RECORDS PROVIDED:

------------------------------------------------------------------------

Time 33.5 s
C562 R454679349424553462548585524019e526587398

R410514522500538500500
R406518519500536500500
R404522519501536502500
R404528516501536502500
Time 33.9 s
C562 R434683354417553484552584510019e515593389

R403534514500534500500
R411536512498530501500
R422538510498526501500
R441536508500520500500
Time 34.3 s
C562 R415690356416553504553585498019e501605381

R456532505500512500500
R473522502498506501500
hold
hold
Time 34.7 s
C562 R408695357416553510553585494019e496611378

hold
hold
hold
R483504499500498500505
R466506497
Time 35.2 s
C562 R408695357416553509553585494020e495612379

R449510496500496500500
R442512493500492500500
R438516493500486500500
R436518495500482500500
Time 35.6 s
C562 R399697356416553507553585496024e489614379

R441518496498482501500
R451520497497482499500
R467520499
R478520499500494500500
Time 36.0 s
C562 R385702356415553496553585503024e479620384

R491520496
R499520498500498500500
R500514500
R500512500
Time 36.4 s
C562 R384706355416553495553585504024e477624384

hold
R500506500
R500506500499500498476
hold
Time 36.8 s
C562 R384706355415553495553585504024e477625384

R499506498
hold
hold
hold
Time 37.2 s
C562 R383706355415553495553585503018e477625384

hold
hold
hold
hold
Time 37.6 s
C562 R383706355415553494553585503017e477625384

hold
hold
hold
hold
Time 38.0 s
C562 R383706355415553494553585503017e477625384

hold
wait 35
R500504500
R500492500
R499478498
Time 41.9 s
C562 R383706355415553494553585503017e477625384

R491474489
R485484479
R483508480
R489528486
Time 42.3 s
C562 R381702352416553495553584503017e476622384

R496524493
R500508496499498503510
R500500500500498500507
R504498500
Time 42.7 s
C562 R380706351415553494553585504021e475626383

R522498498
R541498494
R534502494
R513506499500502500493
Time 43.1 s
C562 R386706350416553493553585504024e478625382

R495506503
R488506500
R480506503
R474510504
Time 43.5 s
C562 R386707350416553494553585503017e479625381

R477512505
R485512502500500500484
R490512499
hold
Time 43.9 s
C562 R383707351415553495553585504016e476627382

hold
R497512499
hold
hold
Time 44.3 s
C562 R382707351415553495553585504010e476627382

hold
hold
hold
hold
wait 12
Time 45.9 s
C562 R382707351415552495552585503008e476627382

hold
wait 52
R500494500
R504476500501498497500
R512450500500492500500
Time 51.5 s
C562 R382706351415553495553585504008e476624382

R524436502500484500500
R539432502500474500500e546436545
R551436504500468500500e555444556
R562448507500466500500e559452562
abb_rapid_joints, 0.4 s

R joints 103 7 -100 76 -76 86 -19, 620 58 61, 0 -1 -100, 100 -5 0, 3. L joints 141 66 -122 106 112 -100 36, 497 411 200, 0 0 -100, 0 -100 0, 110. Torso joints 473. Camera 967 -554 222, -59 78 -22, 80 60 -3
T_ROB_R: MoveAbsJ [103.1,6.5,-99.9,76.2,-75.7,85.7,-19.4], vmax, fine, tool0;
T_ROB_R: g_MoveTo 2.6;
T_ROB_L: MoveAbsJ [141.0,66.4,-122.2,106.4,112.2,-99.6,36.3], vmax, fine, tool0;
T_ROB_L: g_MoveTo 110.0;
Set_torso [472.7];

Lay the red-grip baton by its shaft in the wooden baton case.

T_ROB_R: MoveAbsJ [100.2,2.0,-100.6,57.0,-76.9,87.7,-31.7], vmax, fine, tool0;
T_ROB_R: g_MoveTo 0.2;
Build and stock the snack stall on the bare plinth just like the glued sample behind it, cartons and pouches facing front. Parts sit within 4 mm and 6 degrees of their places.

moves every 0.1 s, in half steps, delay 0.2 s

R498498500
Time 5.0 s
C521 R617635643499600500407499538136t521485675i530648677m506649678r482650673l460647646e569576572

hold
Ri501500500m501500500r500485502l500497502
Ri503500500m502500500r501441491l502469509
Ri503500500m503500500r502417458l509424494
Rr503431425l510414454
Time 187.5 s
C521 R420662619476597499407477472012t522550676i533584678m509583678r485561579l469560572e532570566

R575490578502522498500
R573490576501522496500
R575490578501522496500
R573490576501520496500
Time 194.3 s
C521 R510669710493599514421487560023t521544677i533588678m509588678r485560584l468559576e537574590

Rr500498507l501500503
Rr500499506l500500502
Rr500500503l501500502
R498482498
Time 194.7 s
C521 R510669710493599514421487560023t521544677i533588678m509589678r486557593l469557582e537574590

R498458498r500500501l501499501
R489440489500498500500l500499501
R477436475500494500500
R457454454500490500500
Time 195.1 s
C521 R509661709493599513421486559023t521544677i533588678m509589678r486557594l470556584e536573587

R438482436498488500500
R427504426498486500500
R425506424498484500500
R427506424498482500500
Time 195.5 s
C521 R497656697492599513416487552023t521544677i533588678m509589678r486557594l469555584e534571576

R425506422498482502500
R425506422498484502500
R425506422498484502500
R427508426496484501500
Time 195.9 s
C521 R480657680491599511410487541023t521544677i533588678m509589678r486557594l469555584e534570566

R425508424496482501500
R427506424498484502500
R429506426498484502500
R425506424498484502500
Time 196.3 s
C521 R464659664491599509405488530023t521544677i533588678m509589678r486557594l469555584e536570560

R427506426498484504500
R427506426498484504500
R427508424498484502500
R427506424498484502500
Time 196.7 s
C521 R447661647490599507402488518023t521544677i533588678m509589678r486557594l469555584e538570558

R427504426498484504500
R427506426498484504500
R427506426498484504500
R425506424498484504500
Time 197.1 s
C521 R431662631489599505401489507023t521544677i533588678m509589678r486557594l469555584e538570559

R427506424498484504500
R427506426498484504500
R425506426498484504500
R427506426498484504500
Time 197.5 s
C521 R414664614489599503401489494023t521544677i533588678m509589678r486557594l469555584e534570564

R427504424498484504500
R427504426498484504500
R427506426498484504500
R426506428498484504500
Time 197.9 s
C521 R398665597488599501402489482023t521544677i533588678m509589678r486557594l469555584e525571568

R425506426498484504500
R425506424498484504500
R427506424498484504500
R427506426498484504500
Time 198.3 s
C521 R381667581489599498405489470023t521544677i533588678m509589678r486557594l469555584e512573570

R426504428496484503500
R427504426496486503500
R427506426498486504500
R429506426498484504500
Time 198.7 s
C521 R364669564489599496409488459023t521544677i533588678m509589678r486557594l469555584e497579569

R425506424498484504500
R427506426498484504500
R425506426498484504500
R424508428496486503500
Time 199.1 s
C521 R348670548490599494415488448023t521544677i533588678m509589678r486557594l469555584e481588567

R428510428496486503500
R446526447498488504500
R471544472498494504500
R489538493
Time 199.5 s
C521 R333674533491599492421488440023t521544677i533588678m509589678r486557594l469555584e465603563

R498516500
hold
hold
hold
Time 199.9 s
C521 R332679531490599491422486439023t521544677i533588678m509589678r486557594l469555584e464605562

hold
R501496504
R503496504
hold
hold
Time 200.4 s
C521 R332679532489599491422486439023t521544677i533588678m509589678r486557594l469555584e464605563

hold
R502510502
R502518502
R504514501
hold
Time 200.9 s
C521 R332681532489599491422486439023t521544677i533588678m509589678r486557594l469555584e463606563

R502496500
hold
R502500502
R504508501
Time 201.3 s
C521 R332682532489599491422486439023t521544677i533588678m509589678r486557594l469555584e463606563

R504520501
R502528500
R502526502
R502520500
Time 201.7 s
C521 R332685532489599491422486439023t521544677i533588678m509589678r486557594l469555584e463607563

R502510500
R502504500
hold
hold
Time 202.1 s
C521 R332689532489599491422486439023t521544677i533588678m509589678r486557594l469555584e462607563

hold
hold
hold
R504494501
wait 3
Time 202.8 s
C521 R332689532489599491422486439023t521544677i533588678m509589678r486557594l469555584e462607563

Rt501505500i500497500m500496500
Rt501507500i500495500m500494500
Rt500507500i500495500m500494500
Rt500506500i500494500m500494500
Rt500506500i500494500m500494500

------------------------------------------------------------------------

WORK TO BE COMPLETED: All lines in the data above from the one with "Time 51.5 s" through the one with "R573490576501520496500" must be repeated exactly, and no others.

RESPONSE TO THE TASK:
Time 51.5 s
C562 R382706351415553495553585504008e476624382

R524436502500484500500
R539432502500474500500e546436545
R551436504500468500500e555444556
R562448507500466500500e559452562
abb_rapid_joints, 0.4 s

R joints 103 7 -100 76 -76 86 -19, 620 58 61, 0 -1 -100, 100 -5 0, 3. L joints 141 66 -122 106 112 -100 36, 497 411 200, 0 0 -100, 0 -100 0, 110. Torso joints 473. Camera 967 -554 222, -59 78 -22, 80 60 -3
T_ROB_R: MoveAbsJ [103.1,6.5,-99.9,76.2,-75.7,85.7,-19.4], vmax, fine, tool0;
T_ROB_R: g_MoveTo 2.6;
T_ROB_L: MoveAbsJ [141.0,66.4,-122.2,106.4,112.2,-99.6,36.3], vmax, fine, tool0;
T_ROB_L: g_MoveTo 110.0;
Set_torso [472.7];

Lay the red-grip baton by its shaft in the wooden baton case.

T_ROB_R: MoveAbsJ [100.2,2.0,-100.6,57.0,-76.9,87.7,-31.7], vmax, fine, tool0;
T_ROB_R: g_MoveTo 0.2;
Build and stock the snack stall on the bare plinth just like the glued sample behind it, cartons and pouches facing front. Parts sit within 4 mm and 6 degrees of their places.

moves every 0.1 s, in half steps, delay 0.2 s

R498498500
Time 5.0 s
C521 R617635643499600500407499538136t521485675i530648677m506649678r482650673l460647646e569576572

hold
Ri501500500m501500500r500485502l500497502
Ri503500500m502500500r501441491l502469509
Ri503500500m503500500r502417458l509424494
Rr503431425l510414454
Time 187.5 s
C521 R420662619476597499407477472012t522550676i533584678m509583678r485561579l469560572e532570566

R575490578502522498500
R573490576501522496500
R575490578501522496500
R573490576501520496500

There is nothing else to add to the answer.